Le Yémen et l'Iran se mêlent de la guerre
La crise énergétique et la hausse brutale des prix du pétrole et du gaz sont, outre bien sûr la destruction de l'Ukraine, la conséquence la plus immédiate et la plus visible de la guerre d'agression déclenchée par la Russie de Poutine. Aujourd'hui, avec les attaques des rebelles houthis du Yémen contre des installations pétrolières saoudiennes, la guerre non moins destructrice et sanglante qui se déroule au Yémen passe au premier plan.
Depuis sept ans, le conflit fait rage dans ce qui est théoriquement un conflit civil dans le pays qui occupe, avec Oman, la frange sud de la péninsule arabique. En réalité, la véritable guerre oppose l'Iran, qui arme, finance et soutient les rebelles houthis, à une coalition internationale dirigée par l'Arabie saoudite et les Émirats arabes unis, le Bahreïn, le Koweït, Oman et le Qatar, qui sont tous des monarchies à majorité sunnite. L'enjeu est le pouvoir et la suprématie de la région et, bien évidemment, le leadership du monde musulman.
Selon les Nations unies, le conflit a déjà causé près de 400 000 morts, la destruction des faibles infrastructures du Yémen, une famine persistante et la plongée de plus de 30 millions de personnes dans une pauvreté abjecte. L'ampleur et la durée du conflit sont telles qu'elles ont entraîné un réarmement accéléré de l'Arabie et des Émirats arabes unis, qui se sont hissés au sommet du classement mondial du SIPRI en matière d'investissements de défense, et ont servi d'aiguillon à un changement radical du statu quo au Moyen-Orient, incarné par les accords d'Abraham, signés par Israël avec les Émirats arabes unis, Bahreïn, le Maroc et ouverts à de nouveaux membres, dont le plus souhaitable serait sans doute l'Arabie saoudite.
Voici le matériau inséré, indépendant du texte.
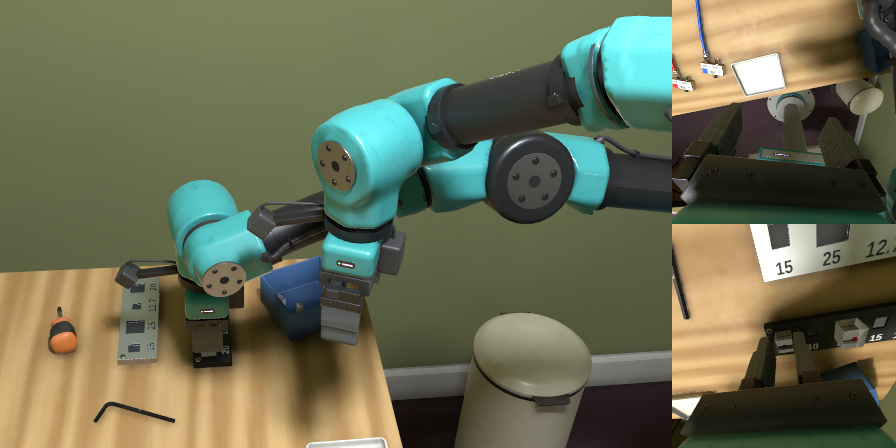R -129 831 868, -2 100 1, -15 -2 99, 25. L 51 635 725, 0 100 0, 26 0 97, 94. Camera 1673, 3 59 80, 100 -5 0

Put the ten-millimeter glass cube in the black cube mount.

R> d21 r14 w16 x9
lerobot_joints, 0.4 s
Dans ce contexte, les Houthis yéménites ont lancé vendredi 25 mars un total de 16 attaques contre le sud du territoire saoudien, et notamment contre plusieurs infrastructures à Djeddah, en particulier les dépôts de la raffinerie d'Aramco, le géant pétrolier saoudien. Comme d'habitude, ces attaques ont été menées avec des drones, du même type et d'origine iranienne que ceux lancés en janvier dernier contre des installations pétrolières et l'aéroport d'Abu Dhabi.
Selon le colonel saoudien et porte-parole de la coalition Turki Al-Maliki, ces dernières attaques "visent à frapper le nerf de l'économie mondiale", déjà fortement perturbé par les sanctions et les restrictions imposées à la Russie. La coïncidence des attentats avec le Grand Prix F-1 a attiré une attention supplémentaire sur la prétendue guerre du Yémen, alors que tous les regards étaient tournés vers la tournée européenne du président Biden et les nombreuses réunions multilatérales de l'UE, du G-7 et de l'OTAN.
Par ces bombardements, l'Iran cherche à s'imposer sur la scène et à démontrer qu'il peut facilement atteindre des installations vitales pour les pays du Golfe, mais aussi pour la grande majorité des pays du monde, qui ont besoin du pétrole et du gaz du Moyen-Orient pour faire fonctionner leur économie.
Al-Maliki a ajouté une autre information qui, si elle était confirmée, ajouterait un nouveau motif d'inquiétude : Daesh se serait allié aux Houthis, et les opérations d'attaque seraient déjà menées conjointement. Pour l'instant, il s'agit d'une affirmation risquée, étant donné que les actions menées dans le passé par les islamistes de Daesh ont été revendiquées par le califat sunnite autoproclamé, adversaire farouche du chiisme iranien. Il est vrai qu'au-delà de la rivalité religieuse inter-musulmane, bon nombre de chercheurs associent depuis longtemps Daesh davantage au crime organisé qu'à ses proclamations religieuses, qui seraient le prétexte et la couverture principale de sa propagande.
En tout état de cause, cette recrudescence de la guerre au Yémen bouleverse violemment l'échiquier international. Ce n'est un secret pour personne que l'Union européenne fait pression sur l'Organisation des pays exportateurs de pétrole (OPEP) pour qu'elle augmente sa production. En d'autres termes, pour Riyad, le leader de l'OPEP+, qui comprend également la Russie, de le faire, ce qui place le Royaume dans l'un des dilemmes les plus difficiles à gérer et à résoudre.